KANSAS CITY, Mo. – Kansas coach Bill Self came to the Big 12’s basketball media days here somewhat of a broken man.
That’s a reference not so much about the recently concluded NCAA case against the Jayhawks or the health scare involving his heart last spring but also a recent run-in with his two grandchildren, ages 5 and 3. Chasing them around Allen Fieldhouse prior to the annual Late Night in The Phog preseason festivities earlier this month, the Jayhawks’ coach fell and broke two ribs.
“I don’t think broken ribs are minor … probably the least athletic move of my life,” Self joked. “Certainly the definition of feeling old.”
In a revealing interview session Wednesday at Big 12 Men’s Basketball Tipoff, Self didn’t seem like anything resembling a 60-year-old who had stents put in his heart last spring during March Madness which caused him to miss the postseason. He’s slimmer, trimmer and ready for some sort of fight in his 21st season at KU.

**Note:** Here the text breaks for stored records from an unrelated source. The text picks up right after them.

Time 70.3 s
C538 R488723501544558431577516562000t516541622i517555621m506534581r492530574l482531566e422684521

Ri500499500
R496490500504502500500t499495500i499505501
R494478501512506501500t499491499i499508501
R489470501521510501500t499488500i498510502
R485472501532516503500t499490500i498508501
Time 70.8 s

“Now it’s time to go for the throat,” Self said responding to a question about being able to recruit without the cloud of an NCAA investigation hanging over the program.
Self said over the four years-plus the case took to be resolved, Kansas didn’t land a single recruit ranked inside the top 20. While that won’t get much sympathy from the majority of coaches who would give a limb for that kind of talent, it does reflect the standard Self holds himself to. He definitely responded during the dark days.

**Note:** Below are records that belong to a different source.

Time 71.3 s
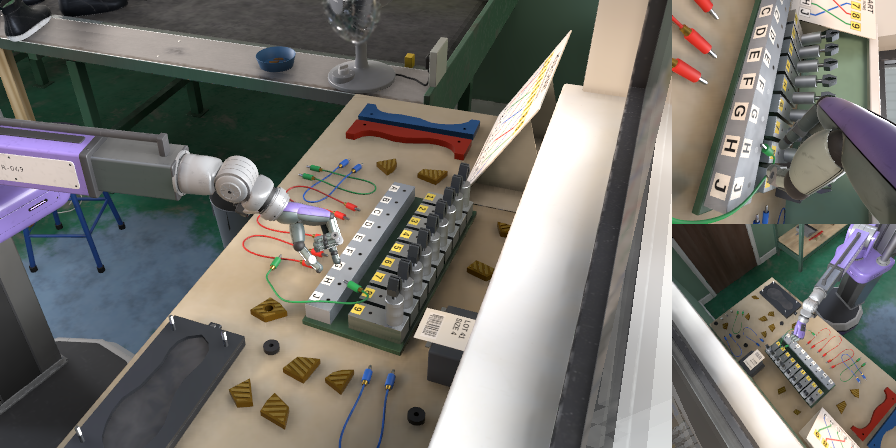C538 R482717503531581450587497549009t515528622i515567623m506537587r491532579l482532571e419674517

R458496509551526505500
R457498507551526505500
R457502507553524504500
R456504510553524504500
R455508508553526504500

Since the FBI dropped its bomb exposing what it called widespread corruption in the sport in September 2017, Kansas won four Big 12 regular-season titles, Self was awarded a lifetime contract on the eve of the 2021 Final Four and KU won the 2022 national championship. Less than a week after that NCAA case came to its conclusion, the Jayhawks were named the No. 1 team in the AP Top 25 preseason poll for the fourth time under Self.
The coach then made a shocking revelation confirming a report that he offered to sit out the 2022 postseason to expedite the end of the NCAA case.

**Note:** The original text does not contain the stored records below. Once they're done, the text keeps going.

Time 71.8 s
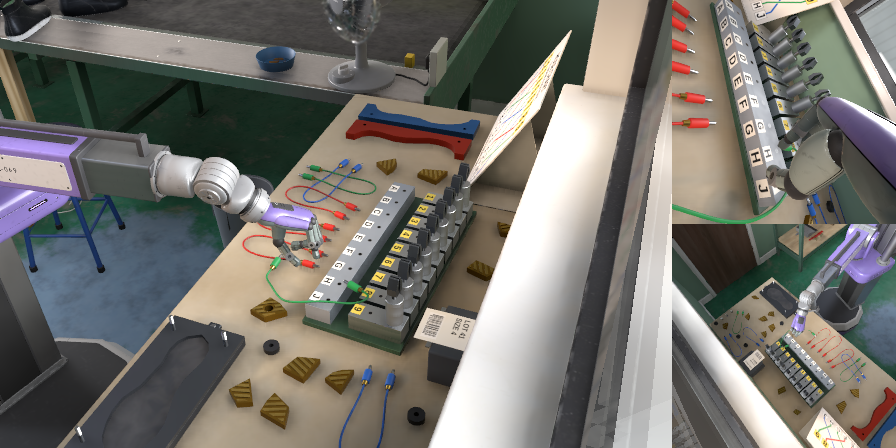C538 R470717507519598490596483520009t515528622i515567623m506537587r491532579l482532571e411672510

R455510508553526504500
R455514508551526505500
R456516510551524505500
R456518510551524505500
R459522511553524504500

“I was at the point, guys, where I would have done just about anything to get it over with,” Self told reporters, “for the protection of our players and for the future not knowing the process or trusting the process … It was no admission of guilt, just to try to move it forward.”
The NCAA eventually denied the proposal during what was termed a “mediation” in January 2022, the same week Self’s father died.
“My dad told me, ‘Whatever you do, get this behind you,’ ” Self said.
The Final Four less than three months later was both awkward and exhilarating. Kansas was streaking toward a national championship with potential crippling penalties hanging over the program. Then in a moment Jayhawk fans everywhere won’t ever forget, then-NCAA president Mark Emmert presented Self with the national championship trophy calling them “the Kansas City Jayhawks” even though Lawrence, Kan. is about 45 miles from Kansas City.
Emmert quickly corrected himself but the damage was done. KU souls were wounded a bit in the celebratory moment. The NCAA’s waning credibility took a hit. It wasn’t until 18 months later that the case concluded.
“When you feel responsible for so much of something that is so much bigger than any individual, you think about it between every bite,” Self said. “You think about it every day. You go to bed thinking about this.”
The case lingered long enough for the school to self-impose a four-game suspension on Self and top assistant Kurtis Townsend to begin last season. It was another attempt at mitigation.
The coach described his motivation during the lengthy case.
“Nothing would please me more than to do it [win] when it was designed not to be done,” Self said. “I would say that motivates me. That’s over now.”
Self did his best to downplay his situation past and present. The health scare did not make him reflect about his mortality, he said. Whatever anger he had at the process is now directed toward looking ahead at another championship run.
The Jayhawks are that good. But there was one highly ironic moment on Tuesday. Adidas had scheduled an AAU conference at Kansas. ESPN analyst Fran Fraschilla tweeted a picture of him at KU with Book Richardson, a former Arizona assistant coach who went to jail as a result of the FBI case.
As the sponsor of the event, Adidas harkened back to its representatives originally being named KU boosters by the NCAA who illicitly lured players to the program. But as the case came to an end, what were once five Level I violations made against Kansas evaporated when the Independent Accountability Resolution Process found only smaller violations that kept KU from getting a postseason ban.
On Wednesday, it was time to step on some throats.
“He’s actually said that to us,” said Kansas center Hunter Dickinson, the Michigan transfer who was named the Big 12 preseason Player and Newcomer of the Year on Wednesday, said of Self. “We’re the No. 1 team in the country. People are going to come for us. I think it’s going to be really important to step on people’s throats … That would be a good motto for us.”